Trina will follow in the footsteps of rival JA Solar by de-listing in the U.S. to return to China, where public reporting requirements are less strict. JA Solar won permission to list its stock in China in September.
Jiangsu-based Trina was founded in 1997 and was one of the first Chinese solar companies to list in the U.S., joining the New York Stock Exchange in 2006. However, a perceived low valuation and consequent hurdles to raising finance saw the company taken back into private ownership by a consortium led by chairman and CEO Jifan Gao in March 2017 in a $1.1 billion deal.
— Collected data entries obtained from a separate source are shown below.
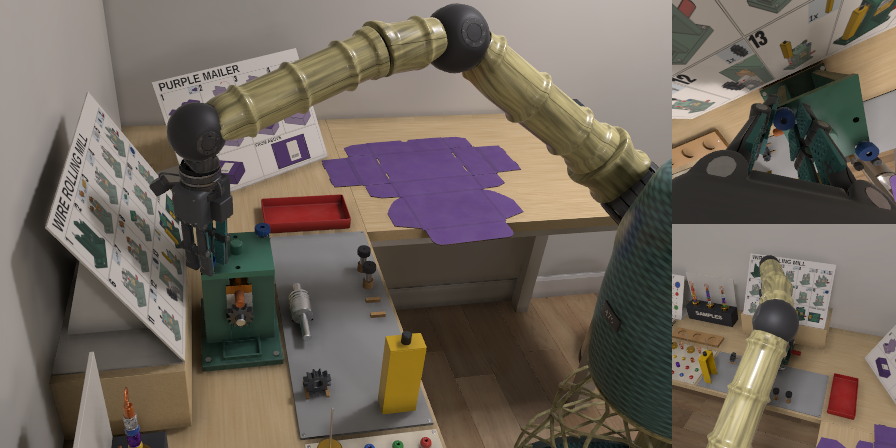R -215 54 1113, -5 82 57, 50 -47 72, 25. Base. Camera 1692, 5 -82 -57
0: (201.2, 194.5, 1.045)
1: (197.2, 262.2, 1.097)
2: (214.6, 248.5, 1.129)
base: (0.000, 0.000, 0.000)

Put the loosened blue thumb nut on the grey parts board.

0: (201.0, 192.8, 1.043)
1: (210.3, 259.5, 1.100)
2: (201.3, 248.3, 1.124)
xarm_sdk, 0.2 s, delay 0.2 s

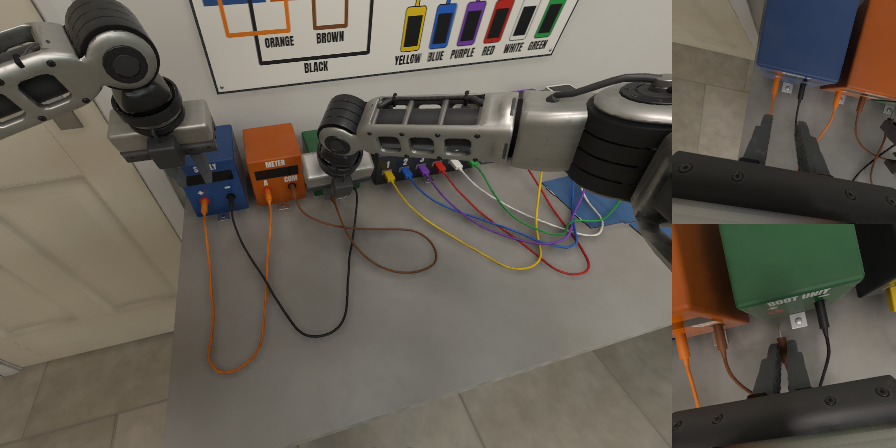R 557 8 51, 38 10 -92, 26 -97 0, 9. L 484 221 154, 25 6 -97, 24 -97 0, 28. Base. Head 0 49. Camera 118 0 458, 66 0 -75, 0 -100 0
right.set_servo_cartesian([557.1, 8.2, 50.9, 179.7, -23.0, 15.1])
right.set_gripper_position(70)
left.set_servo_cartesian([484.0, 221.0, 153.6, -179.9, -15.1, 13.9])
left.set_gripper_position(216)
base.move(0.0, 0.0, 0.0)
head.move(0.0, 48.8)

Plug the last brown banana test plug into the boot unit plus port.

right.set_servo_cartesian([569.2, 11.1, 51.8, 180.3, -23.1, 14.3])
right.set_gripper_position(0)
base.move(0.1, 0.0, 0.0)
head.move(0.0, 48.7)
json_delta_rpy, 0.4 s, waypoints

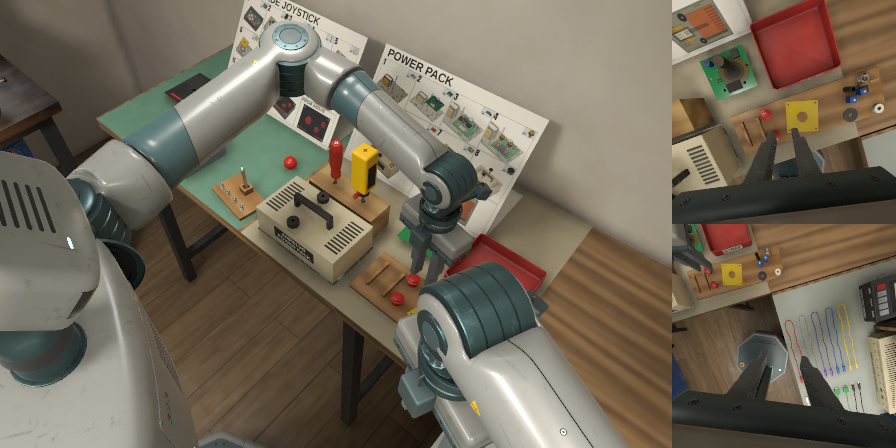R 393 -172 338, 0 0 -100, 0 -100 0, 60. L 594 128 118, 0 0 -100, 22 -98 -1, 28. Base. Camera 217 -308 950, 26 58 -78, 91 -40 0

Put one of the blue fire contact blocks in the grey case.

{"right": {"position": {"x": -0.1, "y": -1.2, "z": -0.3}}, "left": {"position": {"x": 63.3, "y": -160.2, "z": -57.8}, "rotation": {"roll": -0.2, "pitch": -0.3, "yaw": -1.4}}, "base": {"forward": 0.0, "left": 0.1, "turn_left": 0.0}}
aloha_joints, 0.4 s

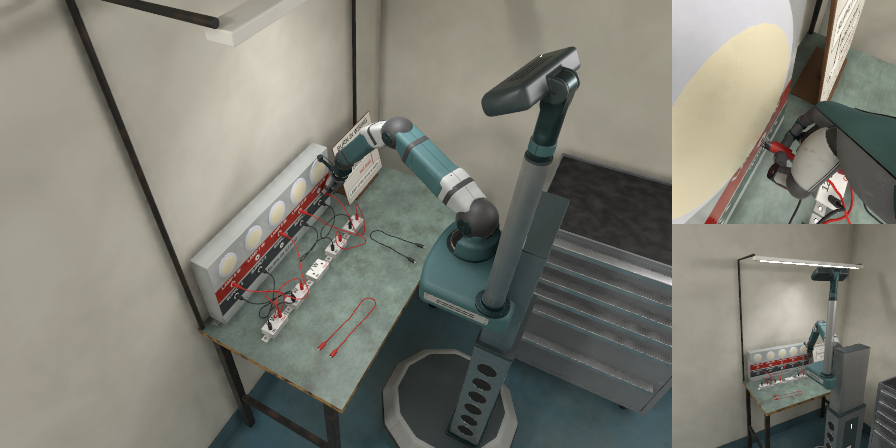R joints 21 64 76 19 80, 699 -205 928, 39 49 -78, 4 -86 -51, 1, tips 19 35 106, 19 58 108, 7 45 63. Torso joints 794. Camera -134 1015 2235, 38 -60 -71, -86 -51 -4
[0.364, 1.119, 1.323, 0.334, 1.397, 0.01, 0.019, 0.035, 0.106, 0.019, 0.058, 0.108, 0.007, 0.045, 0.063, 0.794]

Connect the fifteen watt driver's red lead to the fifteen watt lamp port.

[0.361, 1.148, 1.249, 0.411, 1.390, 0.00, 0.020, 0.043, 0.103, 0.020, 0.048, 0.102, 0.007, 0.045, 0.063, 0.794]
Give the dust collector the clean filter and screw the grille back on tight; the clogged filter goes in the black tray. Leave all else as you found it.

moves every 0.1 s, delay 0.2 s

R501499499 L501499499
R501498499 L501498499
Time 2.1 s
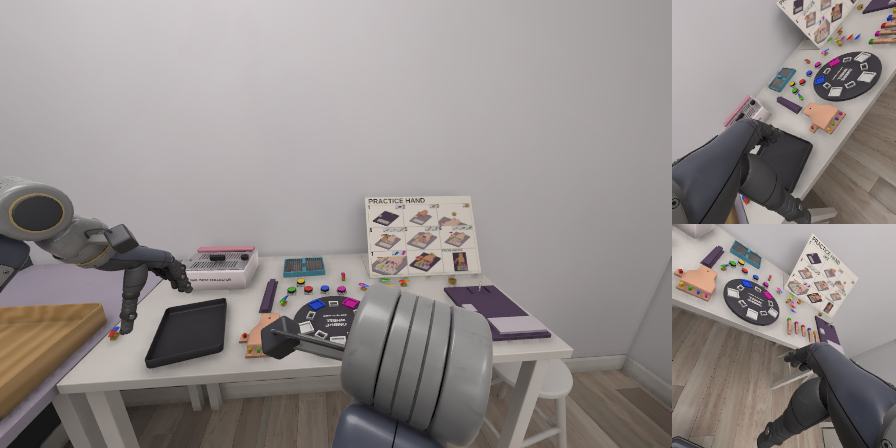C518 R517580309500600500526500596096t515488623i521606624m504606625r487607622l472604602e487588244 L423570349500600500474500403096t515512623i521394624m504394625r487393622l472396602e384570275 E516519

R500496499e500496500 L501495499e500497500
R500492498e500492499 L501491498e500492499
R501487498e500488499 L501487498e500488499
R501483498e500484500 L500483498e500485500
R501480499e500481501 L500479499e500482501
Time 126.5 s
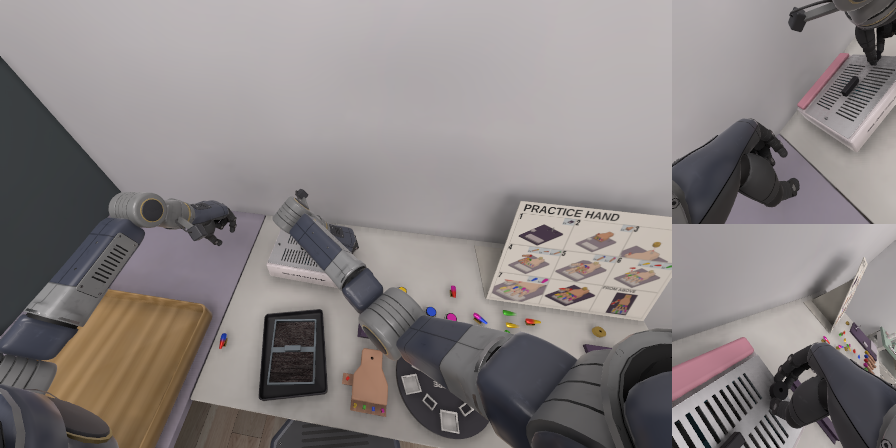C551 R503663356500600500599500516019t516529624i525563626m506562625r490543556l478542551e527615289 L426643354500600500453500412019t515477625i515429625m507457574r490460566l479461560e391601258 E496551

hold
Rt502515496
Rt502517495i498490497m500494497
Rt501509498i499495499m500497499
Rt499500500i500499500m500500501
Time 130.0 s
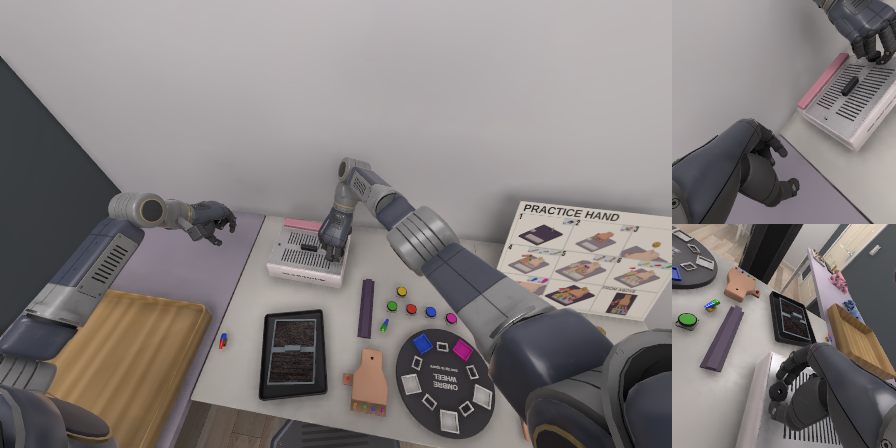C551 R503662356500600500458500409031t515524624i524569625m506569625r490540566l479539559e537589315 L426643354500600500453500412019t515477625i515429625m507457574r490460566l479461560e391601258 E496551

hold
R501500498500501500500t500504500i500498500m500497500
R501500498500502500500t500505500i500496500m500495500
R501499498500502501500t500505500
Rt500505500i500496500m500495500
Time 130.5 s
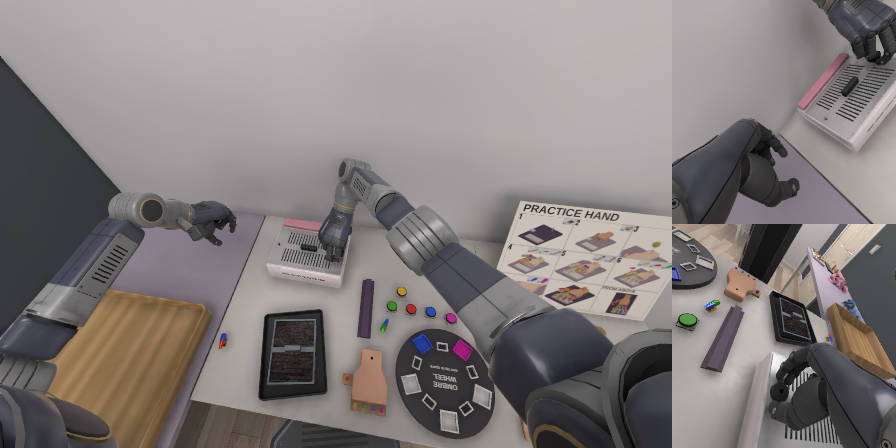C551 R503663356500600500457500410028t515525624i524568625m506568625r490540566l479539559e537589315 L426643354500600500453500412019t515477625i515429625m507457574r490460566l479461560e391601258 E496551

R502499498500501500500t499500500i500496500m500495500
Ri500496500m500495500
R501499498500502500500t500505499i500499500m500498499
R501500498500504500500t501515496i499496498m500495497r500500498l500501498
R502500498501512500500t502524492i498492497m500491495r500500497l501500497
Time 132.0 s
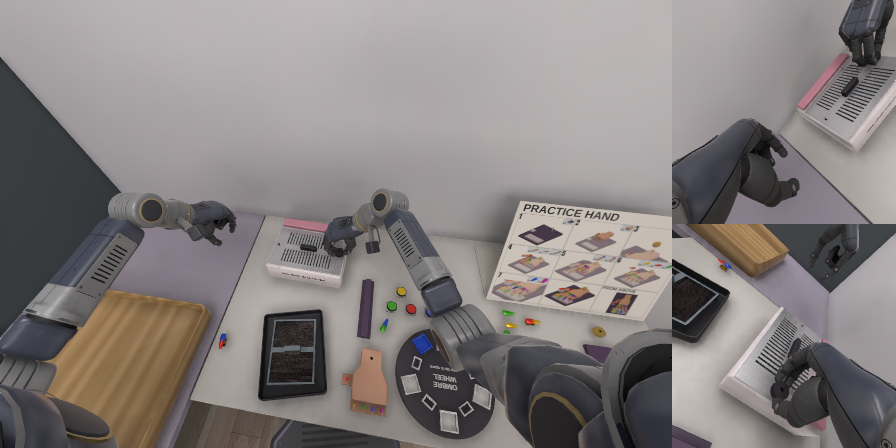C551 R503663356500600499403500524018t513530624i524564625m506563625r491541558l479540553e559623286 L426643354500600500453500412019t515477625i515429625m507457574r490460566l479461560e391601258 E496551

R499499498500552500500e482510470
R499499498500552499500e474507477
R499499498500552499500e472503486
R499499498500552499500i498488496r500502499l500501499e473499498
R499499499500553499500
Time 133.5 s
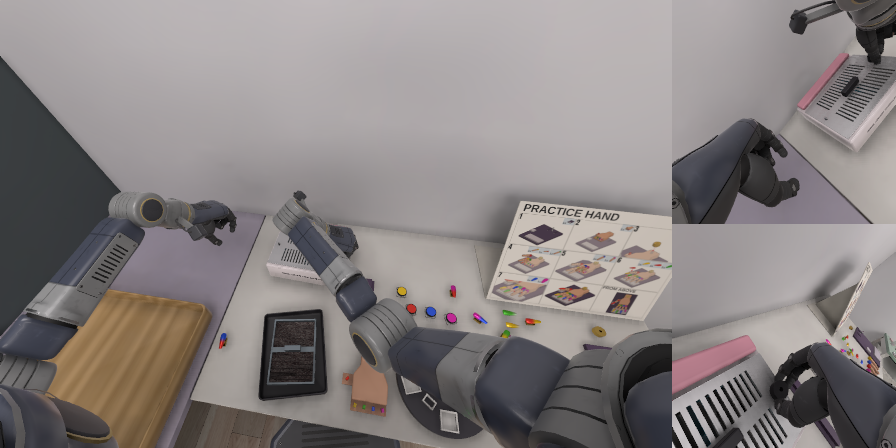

That arrangement saw Trina become part of private business Fortune Solar Holdings Ltd.
The prospectus published by the Shanghai exchange in relation to Trina’s IPO application stated the module maker banked revenue of RMB23.4 billion ($3.34 billion) last year for a RMB702 million net profit – up 22.6% from 2018. Figures published by solar research company PV InfoLink stated Trina shipped around 10 GW of modules last year to be the third biggest supplier in the world.
In January, the company launched its Duomax V bifacial, double-glass module featuring a 210mm silicon wafer, a product it claims can generate 500 W. The company has formulated a new product strategy based on its 210mm series modules.
The manufacturer will hope to gain access to more sources of capital after its Shanghai listing at a time when solar manufacturers are going hell-for-leather to expand their production capacities as aggressively as possible.